On September 15, a website called the Alternative Information Center published a report entitled, “Thousands to be forcibly moved for settlement expansion.” On September 16, Haaretz published an article on the same story (by Amira Hass), entitled, “Israeli government plans to forcibly relocate 12,500 Bedouin.”   And on September 17, Haaretz published an article entitled, “West Bank Bedouin leaders reject relocation plan.”

The gist of the story is that the “Civil Administration” – the arm of the IDF that is effectively the sovereign power in the West Bank – is moving ahead with a plan that, if approved, will mean the forced relocation of thousands of Bedouin living on Jerusalem’s northeast periphery to a new “village” Israel will establish for them in the Jordan Valley, north of Jericho. The plan is in many ways similar to the Prawer Plan that Israeli authorities have for some time been seeking to implement in the Negev – similar in terms of what it seeks to do (i.e., transfer and consolidate Bedouin in permanent housing, locating in areas chosen by Israel), and how it is doing it (i.e., with little or no consultation with the Bedouin and little or no consideration of the wishes of the Bedouin).

At the same time, there are some important differences between this plan and the Prawer Plan. In the West Bank – where Israel does not claim sovereignty, whose residents have no vote in the elections that bring those making decisions about their welfare and future to power – under international law Israel is an occupying power. In this context, the forced expulsion/relocation of the Bedouin would have grave humanitarian and political implications.

In addition – and of interest to those who follow closely issues related to Jerusalem – this case involves an additional problematic element: The Bedouin to be forcibly removed include those living in the E-1 area.

Moreover, notwithstanding the reality that this conflict will only be resolved through political/diplomatic, rather than legal means, the fact is that it will be difficult to view the forced or coercive displacement and relocation of a vulnerable occupied population as anything less than a war crime for which those involved will be viewed as accountable under law. And E-1, long the quintessential example of the devastating impact of settlements on potential political agreements, is rapidly becoming the arena of best expressing the humanitarian meltdown that is accelerating under the occupation of the West Bank.

To be clear: there are no immediate and direct indications at this time that the Israeli government has plans to move ahead with E-1. At the same time, the effort to remove the Bedouin residents of the area should cause alarm bells to ring, as doing so will remove one of the few remaining impediments to expeditious implementation of the E-1 plan, should Netanyahu decide he wishes to go ahead with it.

The events unfolding in this desolate area to the east of Jerusalem appear to becoming increasingly pivotal.

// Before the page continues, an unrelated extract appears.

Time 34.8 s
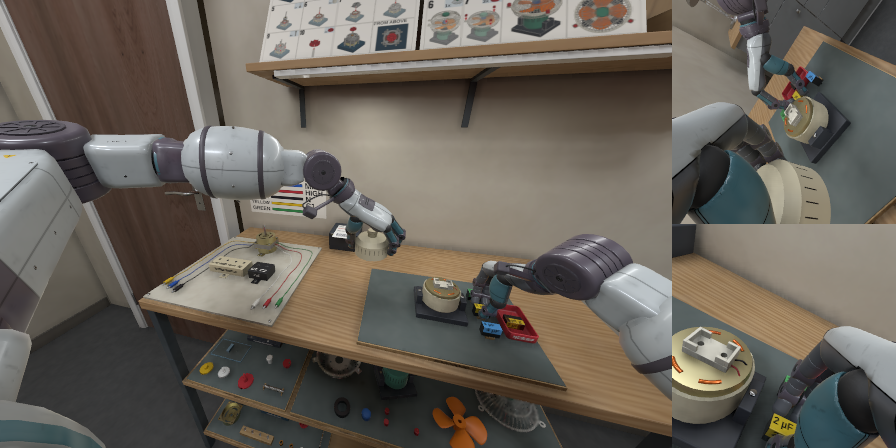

Will this be the place where the two-state solution will breathe its last breath, and Israel will morph into the kind of society that tests the ability of its closest allies to support it? Or will this be the turning point, where forces of moderation and friends of Israel begin to roll back the self-destructive policies entailed in perpetual occupation, that are leading Israeli authorities to engage in actions that would have been unthinkable a few short years ago?